To: Road Walker who wrote (14675)3/17/2010 7:41:58 PM
From: TimF  Read Replies (1) | Respond to of 42652
 
The first dip stayed in the normal range of percentage of GDP from income taxes (and it was income taxes that where cut),

1.bp.blogspot.com

and only slightly and temporarily went outside the normal range for all taxes.

The 2nd dip doesn't show up in the income tax data (since it only goes to 2006). It does drop outside the range for total tax income but that's the result of the recession. Tax rates where not cut just before this dip.

The dips don't strongly support your argument, but that doesn't change the fact that its fairly obvious that the tax cut did reduce revenue, and anything that reduces revenue effectively contributes to the deficits.

But they reduced revenue to an amount that was still in, or just barely and temporarily outside, the normal range.

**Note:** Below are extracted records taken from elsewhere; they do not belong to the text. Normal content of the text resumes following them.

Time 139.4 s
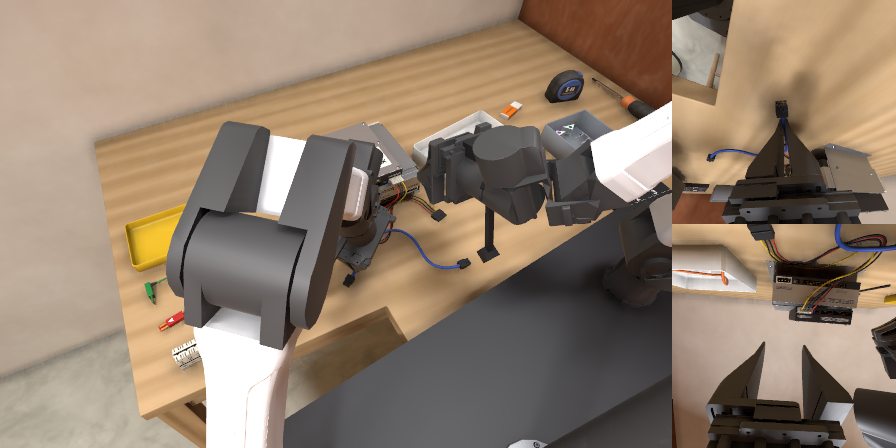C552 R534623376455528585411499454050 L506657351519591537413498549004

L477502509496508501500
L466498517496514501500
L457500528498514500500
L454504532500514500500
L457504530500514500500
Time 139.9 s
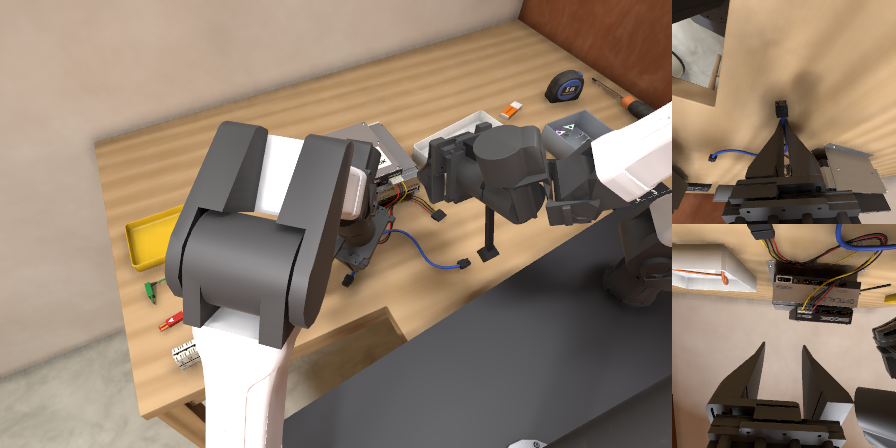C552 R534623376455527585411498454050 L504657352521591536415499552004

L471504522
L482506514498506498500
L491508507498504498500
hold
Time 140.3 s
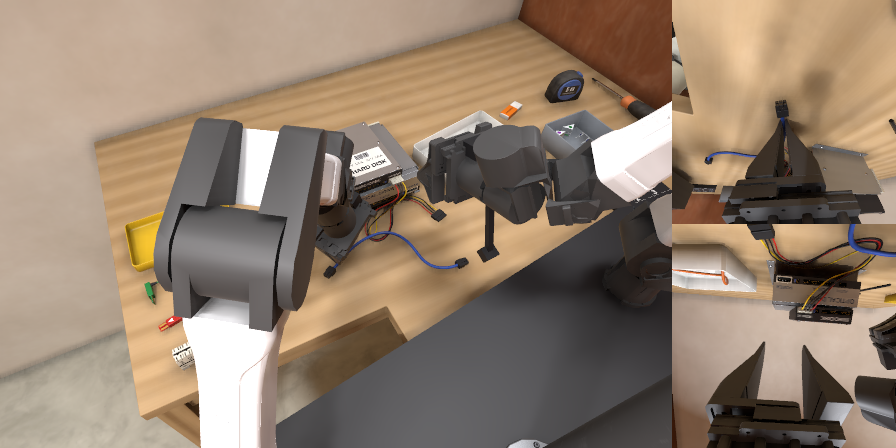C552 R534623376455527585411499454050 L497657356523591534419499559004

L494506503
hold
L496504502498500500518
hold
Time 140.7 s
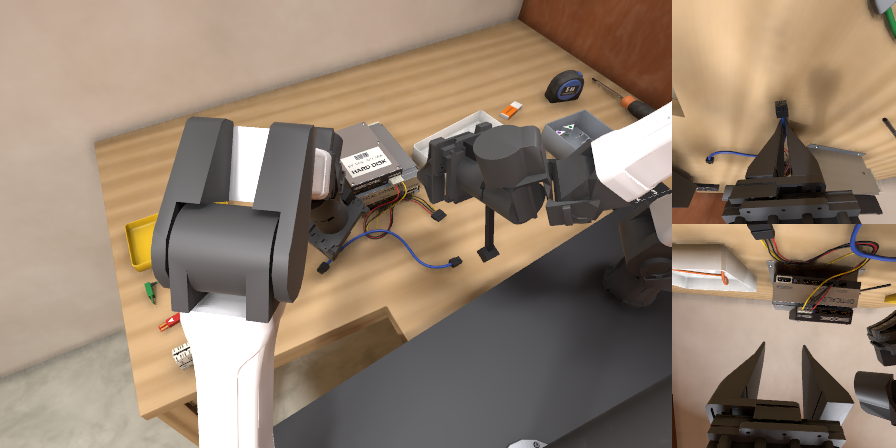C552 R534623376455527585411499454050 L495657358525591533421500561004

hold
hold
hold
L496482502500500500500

Meanwhile spending kept going up as a percentage of GDP, at least since 2001 (with total government spending at all levels growing steadily before that), and is projected to go up even more.

See
usgovernmentspending.com

heritage.org

Laissez-Faire, eh?

U.S. government spending as a percentage of GDP is now equal to Canada's and rising, leading one Canadian op-ed writer to crow about Canada's low tax, free market economy. Damn that hurts.